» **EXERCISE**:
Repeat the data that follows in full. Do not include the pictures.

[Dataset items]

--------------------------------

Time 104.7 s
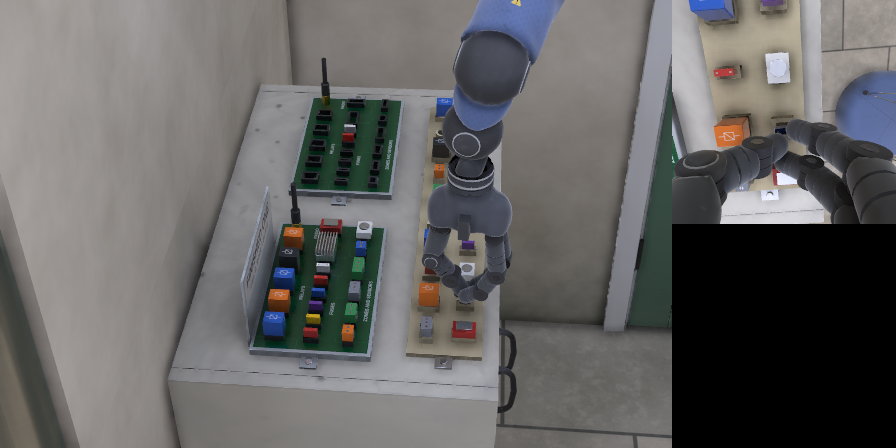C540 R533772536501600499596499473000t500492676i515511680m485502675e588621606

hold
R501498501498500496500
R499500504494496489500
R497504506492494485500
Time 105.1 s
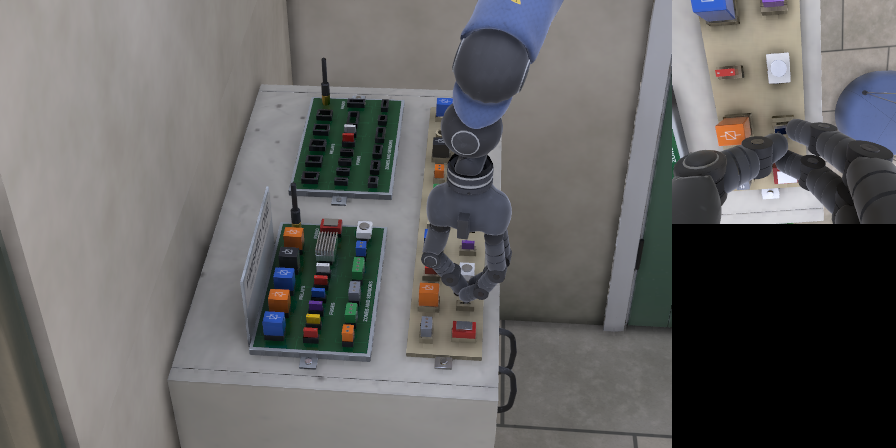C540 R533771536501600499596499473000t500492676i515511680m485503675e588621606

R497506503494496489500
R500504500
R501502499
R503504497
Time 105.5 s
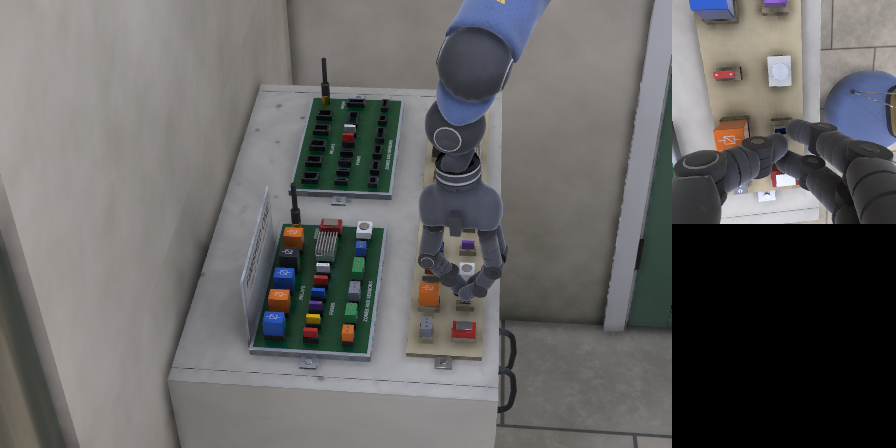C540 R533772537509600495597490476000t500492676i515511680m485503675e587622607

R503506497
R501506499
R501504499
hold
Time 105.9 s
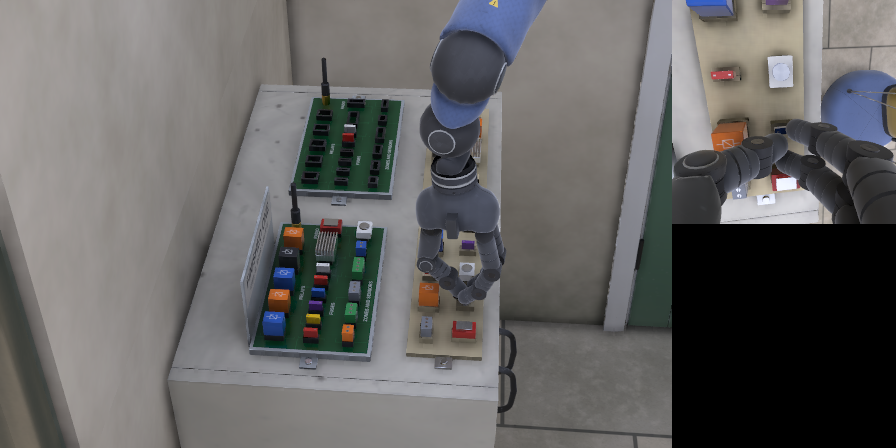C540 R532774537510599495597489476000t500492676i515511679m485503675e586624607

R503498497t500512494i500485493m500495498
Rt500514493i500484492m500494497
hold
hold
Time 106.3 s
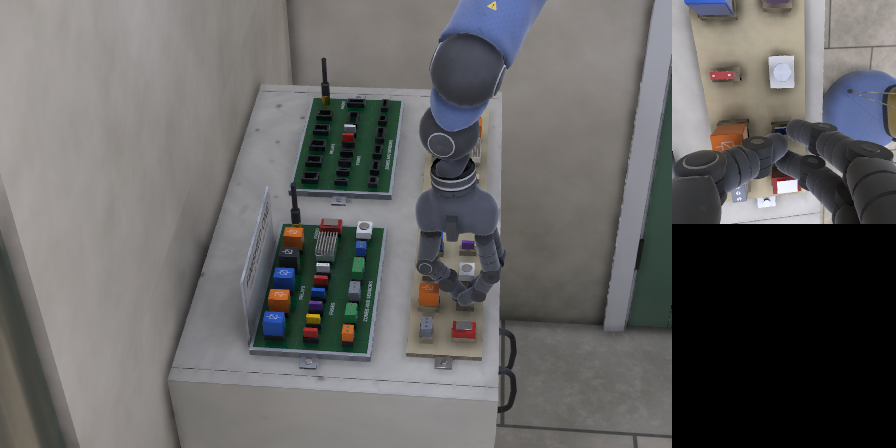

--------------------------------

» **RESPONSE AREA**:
Time 104.7 s
C540 R533772536501600499596499473000t500492676i515511680m485502675e588621606

hold
R501498501498500496500
R499500504494496489500
R497504506492494485500
Time 105.1 s
C540 R533771536501600499596499473000t500492676i515511680m485503675e588621606

R497506503494496489500
R500504500
R501502499
R503504497
Time 105.5 s
C540 R533772537509600495597490476000t500492676i515511680m485503675e587622607

R503506497
R501506499
R501504499
hold
Time 105.9 s
C540 R532774537510599495597489476000t500492676i515511679m485503675e586624607

R503498497t500512494i500485493m500495498
Rt500514493i500484492m500494497
hold
hold
Time 106.3 s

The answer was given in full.